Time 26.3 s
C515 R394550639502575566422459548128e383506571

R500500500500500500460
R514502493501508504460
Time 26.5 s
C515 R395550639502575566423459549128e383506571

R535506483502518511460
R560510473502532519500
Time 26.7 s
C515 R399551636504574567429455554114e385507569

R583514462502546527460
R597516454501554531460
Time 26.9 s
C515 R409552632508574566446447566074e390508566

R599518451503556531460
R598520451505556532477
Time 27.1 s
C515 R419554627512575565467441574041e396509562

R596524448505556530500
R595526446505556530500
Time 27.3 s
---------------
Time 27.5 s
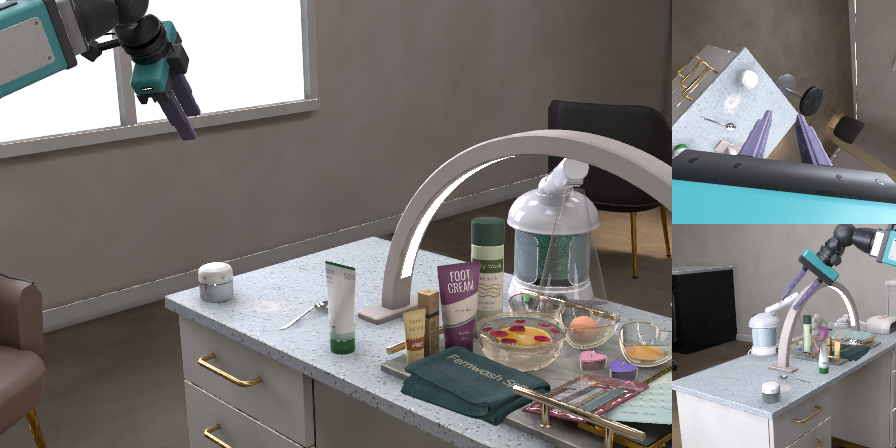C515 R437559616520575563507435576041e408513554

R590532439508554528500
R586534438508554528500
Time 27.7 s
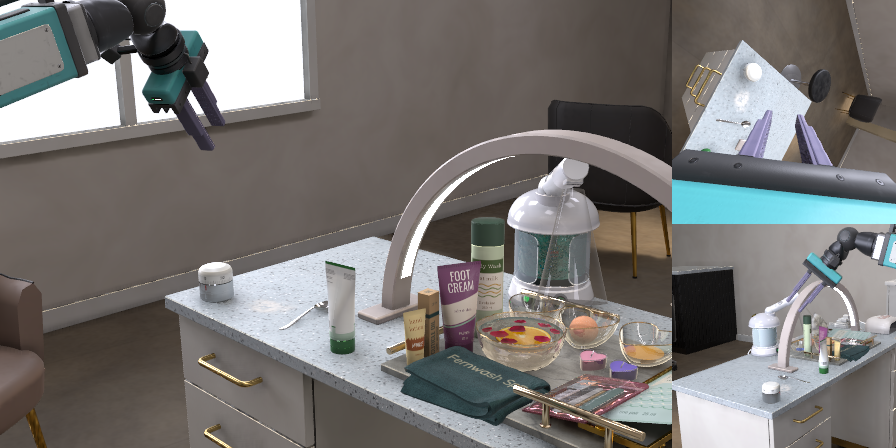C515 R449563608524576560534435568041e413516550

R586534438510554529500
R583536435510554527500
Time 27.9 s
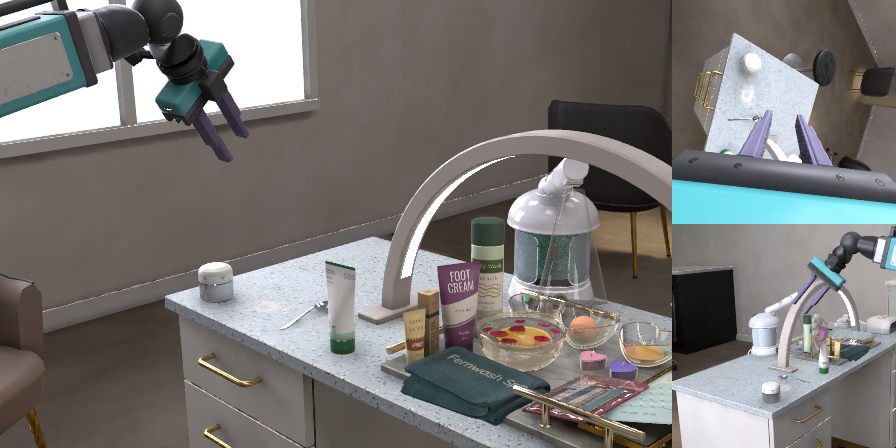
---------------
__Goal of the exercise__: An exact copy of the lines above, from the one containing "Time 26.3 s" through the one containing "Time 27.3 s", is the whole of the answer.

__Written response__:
Time 26.3 s
C515 R394550639502575566422459548128e383506571

R500500500500500500460
R514502493501508504460
Time 26.5 s
C515 R395550639502575566423459549128e383506571

R535506483502518511460
R560510473502532519500
Time 26.7 s
C515 R399551636504574567429455554114e385507569

R583514462502546527460
R597516454501554531460
Time 26.9 s
C515 R409552632508574566446447566074e390508566

R599518451503556531460
R598520451505556532477
Time 27.1 s
C515 R419554627512575565467441574041e396509562

R596524448505556530500
R595526446505556530500
Time 27.3 s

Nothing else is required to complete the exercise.